Spatial Loss Function for Super-Resolution of Geoscientific Data

Kurzfassung

Super Resolution is a method for artificially increasing the imaging system's resolution by post processing without having to collect new datasets. It is mostly developed and used in computer graphics by the computer science community for image and video enhancement due to its capacity to add spatial variations in the data and perform better than conventional interpolation methods such as bicubic interpolation been used extensively in the geoscience community. After the advancement of deep learning-based super-resolution methods in the 2010s, it has shown great potential for use in data scare regions where high-resolution geoscientific data are not available, and collection of such data is also not possible due to financial and technical reasons.
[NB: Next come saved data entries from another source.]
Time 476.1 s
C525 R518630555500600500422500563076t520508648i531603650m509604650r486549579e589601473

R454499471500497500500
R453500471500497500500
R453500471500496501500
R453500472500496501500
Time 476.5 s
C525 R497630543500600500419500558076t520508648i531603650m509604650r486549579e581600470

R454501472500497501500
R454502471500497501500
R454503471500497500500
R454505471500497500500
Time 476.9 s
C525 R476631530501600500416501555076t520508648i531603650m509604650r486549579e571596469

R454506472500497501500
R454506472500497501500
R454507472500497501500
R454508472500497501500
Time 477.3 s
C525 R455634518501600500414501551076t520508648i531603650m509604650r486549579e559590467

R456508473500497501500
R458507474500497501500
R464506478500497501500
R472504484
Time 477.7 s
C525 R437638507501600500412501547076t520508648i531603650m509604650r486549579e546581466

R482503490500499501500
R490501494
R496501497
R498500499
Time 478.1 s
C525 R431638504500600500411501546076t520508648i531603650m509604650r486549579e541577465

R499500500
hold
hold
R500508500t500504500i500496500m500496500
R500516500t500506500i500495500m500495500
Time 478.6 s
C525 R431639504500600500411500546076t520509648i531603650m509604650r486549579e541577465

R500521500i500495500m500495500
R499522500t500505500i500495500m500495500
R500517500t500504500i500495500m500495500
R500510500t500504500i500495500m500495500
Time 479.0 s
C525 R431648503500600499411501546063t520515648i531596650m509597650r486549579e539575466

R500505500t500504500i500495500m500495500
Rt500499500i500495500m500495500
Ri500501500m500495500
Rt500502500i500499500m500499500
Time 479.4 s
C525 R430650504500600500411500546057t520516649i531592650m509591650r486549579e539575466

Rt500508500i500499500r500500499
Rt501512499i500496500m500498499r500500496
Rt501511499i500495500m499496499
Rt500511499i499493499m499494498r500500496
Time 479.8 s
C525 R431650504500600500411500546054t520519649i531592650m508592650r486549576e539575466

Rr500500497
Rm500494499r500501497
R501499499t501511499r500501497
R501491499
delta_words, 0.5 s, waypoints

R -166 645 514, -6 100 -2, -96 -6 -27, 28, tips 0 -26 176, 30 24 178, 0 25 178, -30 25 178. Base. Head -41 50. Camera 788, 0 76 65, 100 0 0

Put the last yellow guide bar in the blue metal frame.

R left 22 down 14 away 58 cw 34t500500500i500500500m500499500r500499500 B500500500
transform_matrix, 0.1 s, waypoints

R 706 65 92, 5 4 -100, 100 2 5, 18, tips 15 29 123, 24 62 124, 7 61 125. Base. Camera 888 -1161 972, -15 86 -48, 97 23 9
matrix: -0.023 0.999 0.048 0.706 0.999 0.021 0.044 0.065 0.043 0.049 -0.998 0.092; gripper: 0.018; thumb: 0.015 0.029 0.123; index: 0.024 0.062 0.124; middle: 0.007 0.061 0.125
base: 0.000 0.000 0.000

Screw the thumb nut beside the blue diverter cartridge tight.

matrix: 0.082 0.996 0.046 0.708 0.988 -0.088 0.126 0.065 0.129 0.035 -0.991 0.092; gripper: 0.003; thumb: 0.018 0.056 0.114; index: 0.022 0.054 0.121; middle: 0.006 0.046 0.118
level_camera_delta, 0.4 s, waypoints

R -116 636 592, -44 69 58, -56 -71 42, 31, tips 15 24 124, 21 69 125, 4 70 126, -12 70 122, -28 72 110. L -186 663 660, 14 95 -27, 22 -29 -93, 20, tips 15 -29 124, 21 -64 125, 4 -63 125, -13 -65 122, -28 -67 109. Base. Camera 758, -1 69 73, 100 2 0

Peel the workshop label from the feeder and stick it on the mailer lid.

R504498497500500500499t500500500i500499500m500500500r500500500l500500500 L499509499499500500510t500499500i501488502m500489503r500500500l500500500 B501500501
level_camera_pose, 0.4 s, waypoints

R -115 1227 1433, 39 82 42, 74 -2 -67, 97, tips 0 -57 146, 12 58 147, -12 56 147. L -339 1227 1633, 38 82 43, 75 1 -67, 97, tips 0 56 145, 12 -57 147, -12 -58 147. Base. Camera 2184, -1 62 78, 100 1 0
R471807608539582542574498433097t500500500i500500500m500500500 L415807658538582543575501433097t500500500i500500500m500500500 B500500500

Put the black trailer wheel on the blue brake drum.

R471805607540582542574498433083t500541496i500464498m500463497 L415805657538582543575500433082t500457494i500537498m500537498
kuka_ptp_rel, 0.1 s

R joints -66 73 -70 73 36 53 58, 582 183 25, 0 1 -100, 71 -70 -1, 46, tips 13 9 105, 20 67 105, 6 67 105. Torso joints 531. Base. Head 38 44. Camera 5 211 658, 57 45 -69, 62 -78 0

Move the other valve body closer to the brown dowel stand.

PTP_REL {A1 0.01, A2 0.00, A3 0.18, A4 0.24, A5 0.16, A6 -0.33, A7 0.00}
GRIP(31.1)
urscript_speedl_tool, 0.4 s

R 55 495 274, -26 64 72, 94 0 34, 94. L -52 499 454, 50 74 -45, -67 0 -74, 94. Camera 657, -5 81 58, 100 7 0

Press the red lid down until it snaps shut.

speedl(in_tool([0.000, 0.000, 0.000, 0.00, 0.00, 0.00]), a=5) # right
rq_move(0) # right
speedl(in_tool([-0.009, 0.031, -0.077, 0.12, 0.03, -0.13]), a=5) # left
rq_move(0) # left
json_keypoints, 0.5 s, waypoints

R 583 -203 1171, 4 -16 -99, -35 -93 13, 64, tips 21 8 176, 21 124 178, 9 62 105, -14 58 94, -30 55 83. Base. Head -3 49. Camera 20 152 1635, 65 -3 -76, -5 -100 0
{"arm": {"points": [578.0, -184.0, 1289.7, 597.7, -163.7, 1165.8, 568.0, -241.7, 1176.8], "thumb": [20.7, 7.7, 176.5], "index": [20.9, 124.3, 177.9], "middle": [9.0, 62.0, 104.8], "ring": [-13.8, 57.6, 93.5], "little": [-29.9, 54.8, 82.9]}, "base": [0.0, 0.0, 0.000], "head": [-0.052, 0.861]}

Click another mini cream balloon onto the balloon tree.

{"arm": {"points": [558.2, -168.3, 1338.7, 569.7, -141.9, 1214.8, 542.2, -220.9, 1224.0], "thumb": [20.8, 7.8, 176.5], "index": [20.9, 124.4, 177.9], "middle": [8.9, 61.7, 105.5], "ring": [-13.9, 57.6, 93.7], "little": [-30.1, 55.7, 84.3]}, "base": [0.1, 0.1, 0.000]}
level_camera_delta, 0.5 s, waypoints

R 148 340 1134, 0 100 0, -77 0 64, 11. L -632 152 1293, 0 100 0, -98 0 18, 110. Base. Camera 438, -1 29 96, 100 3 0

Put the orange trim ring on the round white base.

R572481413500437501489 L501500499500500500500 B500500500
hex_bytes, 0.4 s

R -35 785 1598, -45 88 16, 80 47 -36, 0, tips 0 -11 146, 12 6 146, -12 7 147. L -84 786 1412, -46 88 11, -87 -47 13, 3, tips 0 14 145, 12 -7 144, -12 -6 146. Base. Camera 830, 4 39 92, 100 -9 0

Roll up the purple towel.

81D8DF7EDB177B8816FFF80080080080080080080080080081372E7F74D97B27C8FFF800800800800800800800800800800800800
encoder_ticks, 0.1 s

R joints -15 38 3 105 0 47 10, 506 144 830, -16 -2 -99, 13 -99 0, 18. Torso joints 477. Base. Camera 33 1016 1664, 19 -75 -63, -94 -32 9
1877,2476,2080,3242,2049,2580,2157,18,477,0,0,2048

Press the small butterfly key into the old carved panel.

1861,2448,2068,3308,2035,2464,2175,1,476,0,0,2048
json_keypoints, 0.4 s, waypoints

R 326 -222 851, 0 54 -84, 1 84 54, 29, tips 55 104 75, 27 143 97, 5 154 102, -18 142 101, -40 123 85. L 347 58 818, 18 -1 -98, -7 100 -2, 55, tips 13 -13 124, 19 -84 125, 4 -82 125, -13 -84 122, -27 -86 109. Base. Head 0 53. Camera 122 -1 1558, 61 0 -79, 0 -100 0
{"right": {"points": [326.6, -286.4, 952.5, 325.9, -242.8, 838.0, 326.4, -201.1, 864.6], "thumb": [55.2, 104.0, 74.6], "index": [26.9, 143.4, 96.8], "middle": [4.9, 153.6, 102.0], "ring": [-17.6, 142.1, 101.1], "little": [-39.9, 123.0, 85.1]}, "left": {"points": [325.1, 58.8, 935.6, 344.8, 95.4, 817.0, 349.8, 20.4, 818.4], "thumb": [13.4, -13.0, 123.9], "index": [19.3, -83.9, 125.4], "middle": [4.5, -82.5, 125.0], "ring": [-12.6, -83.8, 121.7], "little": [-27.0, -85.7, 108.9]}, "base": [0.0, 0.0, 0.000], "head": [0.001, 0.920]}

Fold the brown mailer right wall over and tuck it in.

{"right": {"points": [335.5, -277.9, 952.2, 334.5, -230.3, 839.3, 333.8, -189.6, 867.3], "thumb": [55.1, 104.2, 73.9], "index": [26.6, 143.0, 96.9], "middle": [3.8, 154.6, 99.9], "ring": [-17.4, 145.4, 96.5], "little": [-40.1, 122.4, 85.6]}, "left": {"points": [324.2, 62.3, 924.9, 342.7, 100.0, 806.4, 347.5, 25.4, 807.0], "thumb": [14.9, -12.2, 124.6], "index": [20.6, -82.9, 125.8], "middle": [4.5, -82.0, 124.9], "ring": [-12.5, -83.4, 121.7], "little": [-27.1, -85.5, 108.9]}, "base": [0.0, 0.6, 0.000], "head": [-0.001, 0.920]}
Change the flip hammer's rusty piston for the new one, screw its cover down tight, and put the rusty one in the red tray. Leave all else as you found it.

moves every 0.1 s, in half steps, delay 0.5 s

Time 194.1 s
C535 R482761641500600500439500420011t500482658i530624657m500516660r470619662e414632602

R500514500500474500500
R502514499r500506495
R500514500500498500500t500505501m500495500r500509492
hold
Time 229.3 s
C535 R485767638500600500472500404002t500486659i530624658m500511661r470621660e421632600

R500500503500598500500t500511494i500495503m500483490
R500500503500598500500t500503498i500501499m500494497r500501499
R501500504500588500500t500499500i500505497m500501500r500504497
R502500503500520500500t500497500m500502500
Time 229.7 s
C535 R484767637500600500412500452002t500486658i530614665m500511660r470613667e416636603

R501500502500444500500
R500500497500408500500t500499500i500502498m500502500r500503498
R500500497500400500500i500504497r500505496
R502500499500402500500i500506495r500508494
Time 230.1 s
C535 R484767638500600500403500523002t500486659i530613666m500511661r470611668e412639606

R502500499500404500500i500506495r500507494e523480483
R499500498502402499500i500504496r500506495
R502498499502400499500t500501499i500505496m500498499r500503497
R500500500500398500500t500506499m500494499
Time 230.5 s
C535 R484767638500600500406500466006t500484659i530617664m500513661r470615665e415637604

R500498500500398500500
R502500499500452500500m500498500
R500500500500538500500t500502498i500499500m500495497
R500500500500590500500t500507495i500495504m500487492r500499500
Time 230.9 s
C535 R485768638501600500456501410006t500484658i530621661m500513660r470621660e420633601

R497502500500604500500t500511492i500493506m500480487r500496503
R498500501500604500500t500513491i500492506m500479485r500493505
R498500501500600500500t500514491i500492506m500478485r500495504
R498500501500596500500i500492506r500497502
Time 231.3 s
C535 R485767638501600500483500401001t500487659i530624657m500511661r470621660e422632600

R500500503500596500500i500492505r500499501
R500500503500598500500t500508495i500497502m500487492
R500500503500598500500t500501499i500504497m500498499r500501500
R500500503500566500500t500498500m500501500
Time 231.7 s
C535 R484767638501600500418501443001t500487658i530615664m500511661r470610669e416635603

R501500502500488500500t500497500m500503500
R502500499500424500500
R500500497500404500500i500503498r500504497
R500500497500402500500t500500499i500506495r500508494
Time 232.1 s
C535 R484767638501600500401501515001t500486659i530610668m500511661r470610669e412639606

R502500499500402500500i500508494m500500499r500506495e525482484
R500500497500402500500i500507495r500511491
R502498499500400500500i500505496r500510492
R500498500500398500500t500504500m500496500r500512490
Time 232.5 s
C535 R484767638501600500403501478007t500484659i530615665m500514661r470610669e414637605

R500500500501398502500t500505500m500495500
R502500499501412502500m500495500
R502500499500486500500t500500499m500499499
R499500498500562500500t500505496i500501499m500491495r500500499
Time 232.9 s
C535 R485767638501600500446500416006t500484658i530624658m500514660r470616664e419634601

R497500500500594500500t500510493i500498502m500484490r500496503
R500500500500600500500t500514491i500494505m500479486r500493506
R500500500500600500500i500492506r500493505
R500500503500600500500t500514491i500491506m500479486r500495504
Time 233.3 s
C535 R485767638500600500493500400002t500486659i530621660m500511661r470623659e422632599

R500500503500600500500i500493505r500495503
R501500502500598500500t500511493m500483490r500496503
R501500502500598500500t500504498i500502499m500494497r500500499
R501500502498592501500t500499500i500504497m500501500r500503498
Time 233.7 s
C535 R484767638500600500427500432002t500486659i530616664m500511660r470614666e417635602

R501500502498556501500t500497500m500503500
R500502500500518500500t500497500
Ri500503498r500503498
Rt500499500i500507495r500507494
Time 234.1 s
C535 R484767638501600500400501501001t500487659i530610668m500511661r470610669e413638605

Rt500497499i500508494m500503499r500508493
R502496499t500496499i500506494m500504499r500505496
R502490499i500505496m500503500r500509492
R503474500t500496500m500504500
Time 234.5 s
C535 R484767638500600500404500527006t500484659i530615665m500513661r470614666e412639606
Even though Super-Resolution is used geospatial data, the loss functions to optimize those models are mostly used as it is from computer vision, and they do not account for the spatial relationship between neighbouring pixels. For example, in the case of elevation data, the relative elevation between two pixels (slope) and their direction (aspect) is more important compared to absolute elevation in the case of geoscientific modelling. However, those relations which must be valid in the ground observation are not well considered in Super-Resolution of Geospatial data. Our research aims to develop a loss function that can respect the spatial relationship between pixel and its neighbours, representing the ground reality. In contrast to existing methods, these new loss functions are better in generating the geospatial datasets that can be further used in geoscientific analysis and modelling approaches rather than mere visualization. The developed loss function is tested with multiple super-resolution models, both generative adversarial networks and the end-to-end models trained with geoscientific data. Our research shows that using spatial relation aware loss function and the super-resolution model can better reconstruct the ground reality even though training them is more complex than using simple mean squared error loss functions. The use of such a novel loss function can also generate better terrain in the case of Digital Elevation Models, which can be observed in the slope and aspect of such datasets.